Published Date :25 Sep, 2016
The high altitude has direct effects on barometric pressures of oxygen as well as other gaseous constituents of air. The barometric pressure of atmosphere falls from sea level by appx. 50% at Everest base camp and appx. 70% at summit. Thus despite the normal proportions of gaseous constituents like oxygen, nitrogen, carbondiaoxide etc, their partial pressures decrease.
So what does it has to do with us?
To transfer oxygen from air we inspire into our blood, difference between two pressures play vital role which are- pressure of oxygen in inspired air and pressure of oxygen in blood. When partial pressure of oygen decreases in atmosphere, the difference between those pressures becomes less and oxygen is transferred less into blood.
What happens next?
Decreased level of oxygen in blood (hypoxia) leads to clinical syndromes targeting two vital organs; brain (Acute Mountain Sickness and High altitude cerebral edema) and lungs (High altitude pulmonary edema). These are common at altitudes above 3500m and at even lower altitudes in case of rapid ascent.
1. Acute Mountain Sickness (AMS): Occurs due to increased intracranial pressure due to increased blood flow to brain. People complain of headache, nausea, vomiting, tiredness, dizziness, inability to sleep etc within 6-12 hr of ascent. May occur in 40-50% of travellers above 3000m depending upon rate of ascent.
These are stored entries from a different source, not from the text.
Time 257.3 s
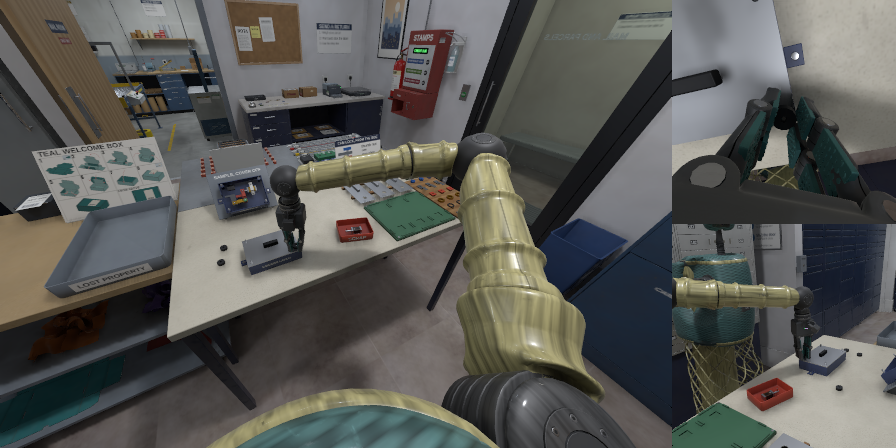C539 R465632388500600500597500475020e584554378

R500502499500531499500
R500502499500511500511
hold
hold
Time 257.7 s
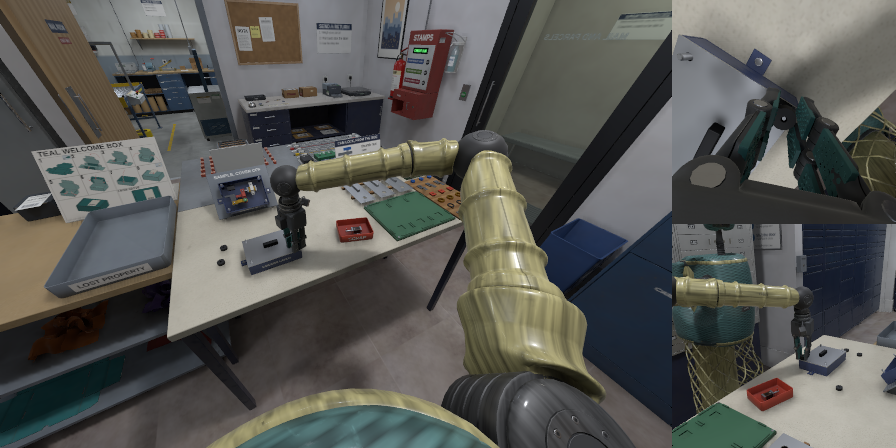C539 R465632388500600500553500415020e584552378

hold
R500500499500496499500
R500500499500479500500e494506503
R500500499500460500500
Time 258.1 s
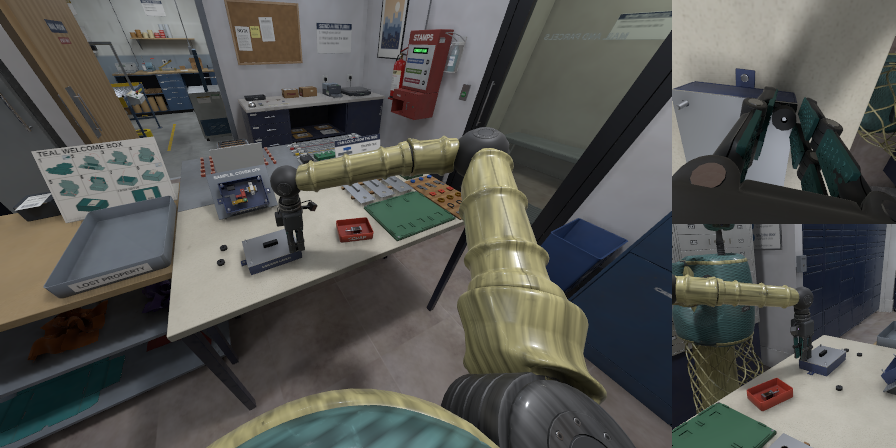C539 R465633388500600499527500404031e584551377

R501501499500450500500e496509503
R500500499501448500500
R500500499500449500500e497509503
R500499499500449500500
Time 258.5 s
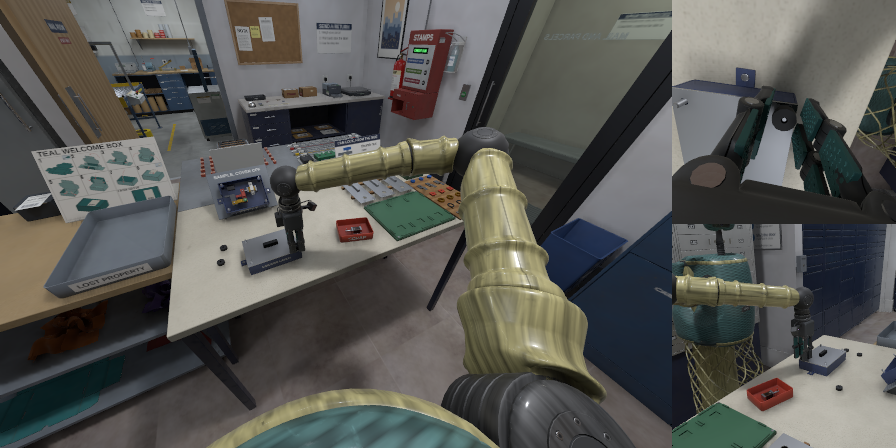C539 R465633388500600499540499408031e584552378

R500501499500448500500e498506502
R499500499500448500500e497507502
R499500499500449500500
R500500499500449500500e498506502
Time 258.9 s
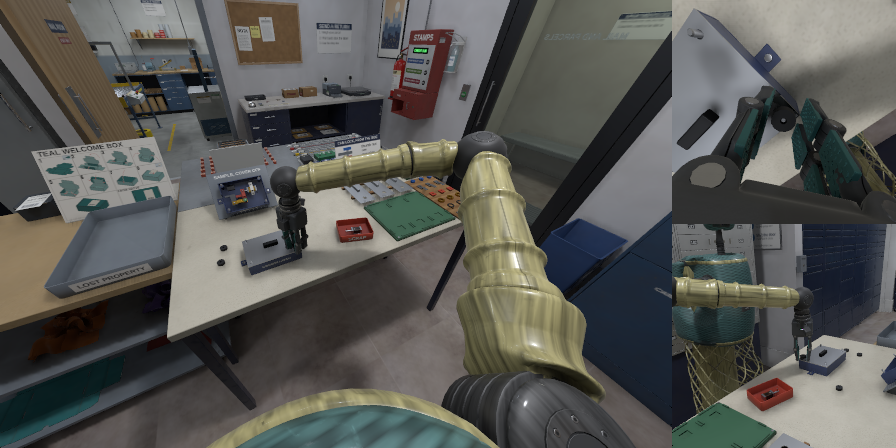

Rest and simple pain-killers subsides the symptoms in 1-3 days but may recur with further ascent. If persistent, one may need to descend. It usually responds to acetazolamide, a medication which increases breathing. May lead to cerebral edema.
2. High altitude cerebral edema: Occurs due to swelling of brain due to hypoxia and increased blood flow. People complain confusion, disorientation, lethargy, problems in vision, loss of consciousness.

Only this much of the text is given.